Le « Space Inn » est une auberge de jeunesse sur le thème de l’espace. Les lumières roses et mauves donnent une allure de station lunaire, les portes émettent un « pschiiit » lorsqu’on les ouvre et les casiers ne se déverrouillent que via un badge en émettant un son strident tout droit sorti d’un jeu vidéo. Le gosse que je suis exulte. Après avoir pris une douche et déposé toutes mes affaires, j’ai tenté de faire la connaissance de plusieurs personnes au sein de mon hostel. Cependant, la barrière de la langue toujours présente, je n’ai pas réussi à établir une véritable communication avec elles.
Ils aimeraient bien que je me marie et que j’ai des enfants. Ils ne comprennent pas que l’on ait envie de voir d’autres choses, de voyager, de découvrir le monde avant de se poser pour de bon
Il m’a fallu attendre mon troisième jour avant de rencontrer Tsai, un Taïwanais de 28 ans avec un bon niveau d’anglais. Cheveux mi-longs noirs, sourire Colgate et la mine avenante, il m’a tendu sa main avec un « d’où viens-tu ? ». Passé les premières répliques de façades, la glace s’est rapidement brisée. Très spontanément, nous avons discuté très sérieusement. Rien n’aurait pu laisser penser que nous partagions les mêmes inquiétudes. Une donnée qui m’a été confirmée par la suite, la façade se brise rapidement à l’étranger. On ne parle pas pour épater l’audience ou chercher une forme de reconnaissance, on cherche à se rassurer en jouant directement cartes sur table avec notre interlocuteur. Tsai fait les trajets entre Londres et Taipei depuis plus d’un an déjà.

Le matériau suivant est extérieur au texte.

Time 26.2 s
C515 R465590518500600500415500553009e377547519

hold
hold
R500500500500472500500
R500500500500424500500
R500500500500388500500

-Il y a plus d’avenir là-bas, m’explique-t-il, je travaille dans la finance et je gagne assez d’argent, plus que ce que je pourrais gagner ici.
-Cela n’a pas été trop difficile de s’installer là-bas ?

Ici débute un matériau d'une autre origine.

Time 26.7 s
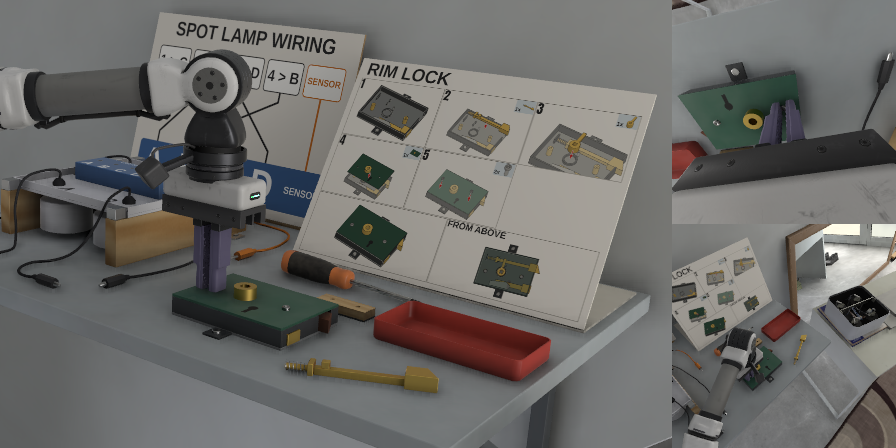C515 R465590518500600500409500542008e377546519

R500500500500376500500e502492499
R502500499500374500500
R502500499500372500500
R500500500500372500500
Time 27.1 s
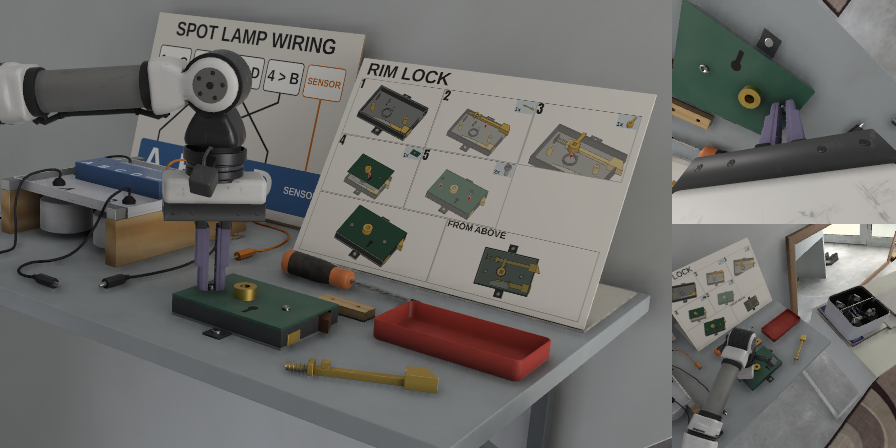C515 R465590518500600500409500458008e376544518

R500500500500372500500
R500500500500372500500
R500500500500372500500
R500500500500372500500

-Au début, j’avais du mal à joindre les deux bouts. Maintenant, ça va mieux. Je me prive un peu, mais c’est ce que j’aime faire. Cela m’a permis d’être plus indépendant, même si ce n’est pas ce qui préoccupe mes parents.
-Qu’est ce qui leur fait peur ?
-Que je sois loin d’eux. Ils auraient préféré que je trouve un petit commerce à reprendre pas loin de leur maison. Ils aimeraient bien que je me marie et que j’ai des enfants. Ils ne comprennent pas que l’on ait envie de voir d’autres choses, de voyager, de découvrir le monde avant de se poser pour de bon.
Nous avons échangé un regard complice avant de soupirer le sourire aux lèvres. Certaines attentes sont officiellement universelles, où que l’on se trouve sur cette terre. Nous avons pratiquement parlé pendant une heure avant que Tsai ne me quitte pour aller rejoindre des amis au restaurant. Un premier contact sincère et une conversation très enrichissante. Même à l’autre bout du monde, les préoccupations de Tsai résonnent encore dans ma tête.
Merci Sébastien pour ce super premier chapitre de ton voyage ! Même si l’amertume de ton départ est toujours à combattre, j’ai hâte d’en lire plus. I miss you !
Ca m’a trop donné envie d’approfondir, Taiwan et d’y aller surtout !!!!
reprendre mon back pack, allez à la rencontre des locaux ça c’est le kiff! hate de lire la suite 😉
Merci beaucoup André ☺ ça fait plaisir de lire ce genre de commentaires. Si tu as besoin de conseils sur Taiwan, n’hésite pas en tout cas! Je te les file avec plaisir!